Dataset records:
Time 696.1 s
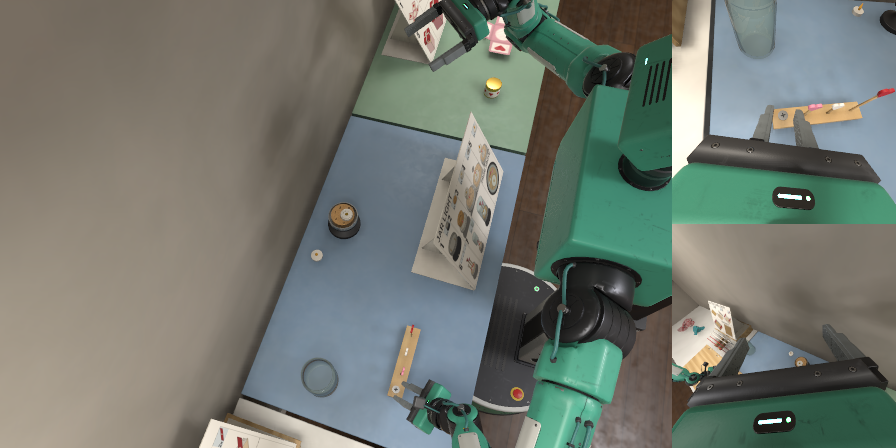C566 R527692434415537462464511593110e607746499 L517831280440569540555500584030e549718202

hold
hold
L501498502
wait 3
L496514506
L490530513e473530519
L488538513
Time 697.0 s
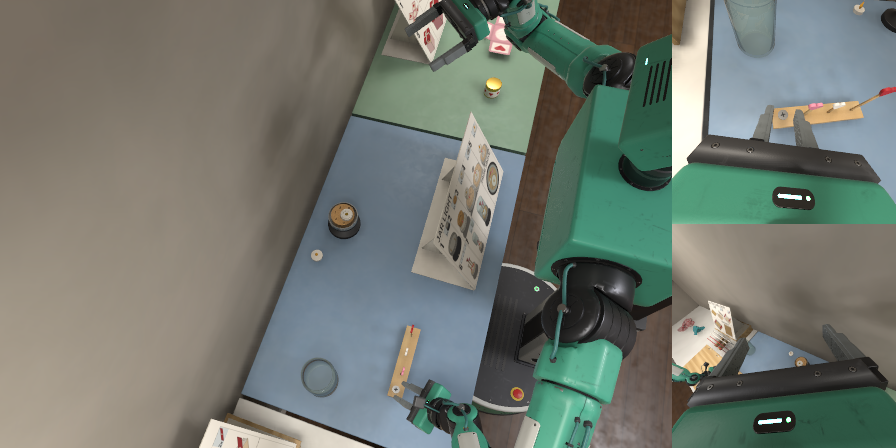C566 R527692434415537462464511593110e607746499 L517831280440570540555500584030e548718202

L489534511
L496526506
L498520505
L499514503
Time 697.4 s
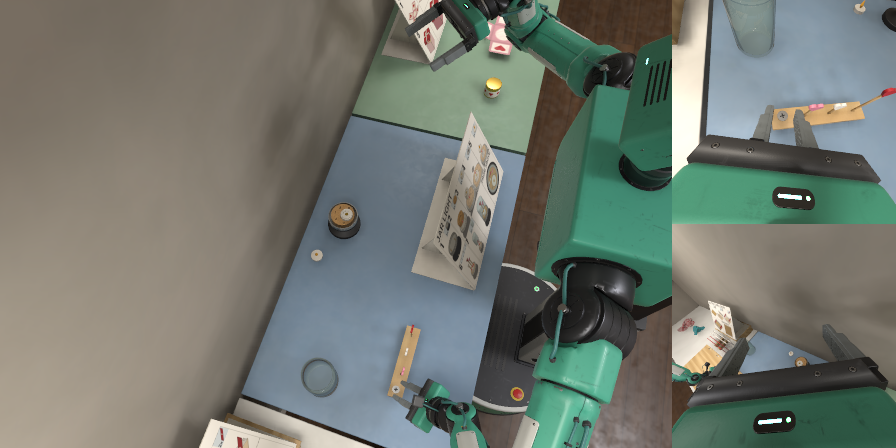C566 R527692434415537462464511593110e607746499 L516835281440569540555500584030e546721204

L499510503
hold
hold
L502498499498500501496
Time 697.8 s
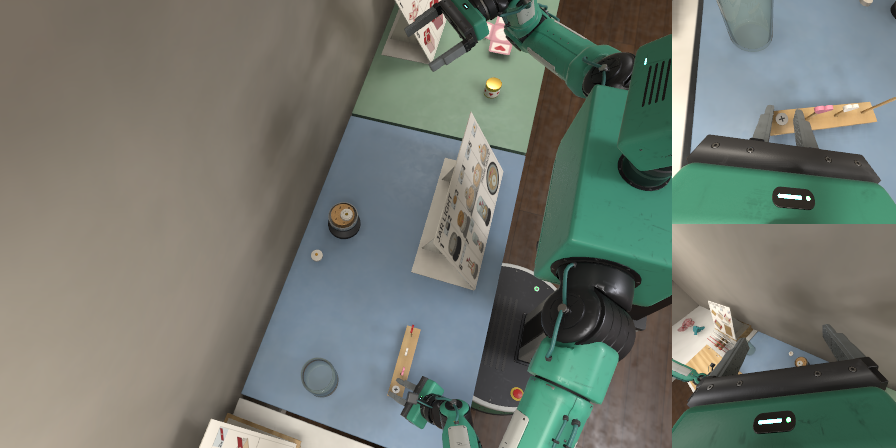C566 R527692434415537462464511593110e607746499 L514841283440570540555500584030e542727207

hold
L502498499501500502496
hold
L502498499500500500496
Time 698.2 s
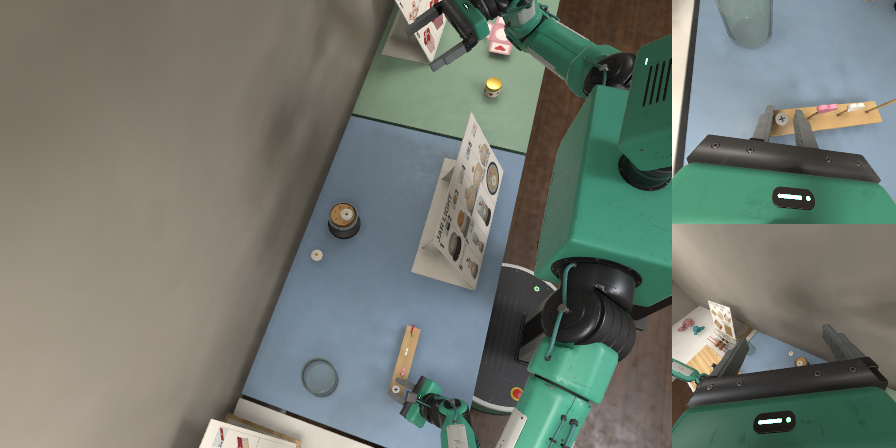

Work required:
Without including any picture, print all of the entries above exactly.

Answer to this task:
Time 696.1 s
C566 R527692434415537462464511593110e607746499 L517831280440569540555500584030e549718202

hold
hold
L501498502
wait 3
L496514506
L490530513e473530519
L488538513
Time 697.0 s
C566 R527692434415537462464511593110e607746499 L517831280440570540555500584030e548718202

L489534511
L496526506
L498520505
L499514503
Time 697.4 s
C566 R527692434415537462464511593110e607746499 L516835281440569540555500584030e546721204

L499510503
hold
hold
L502498499498500501496
Time 697.8 s
C566 R527692434415537462464511593110e607746499 L514841283440570540555500584030e542727207

hold
L502498499501500502496
hold
L502498499500500500496
Time 698.2 s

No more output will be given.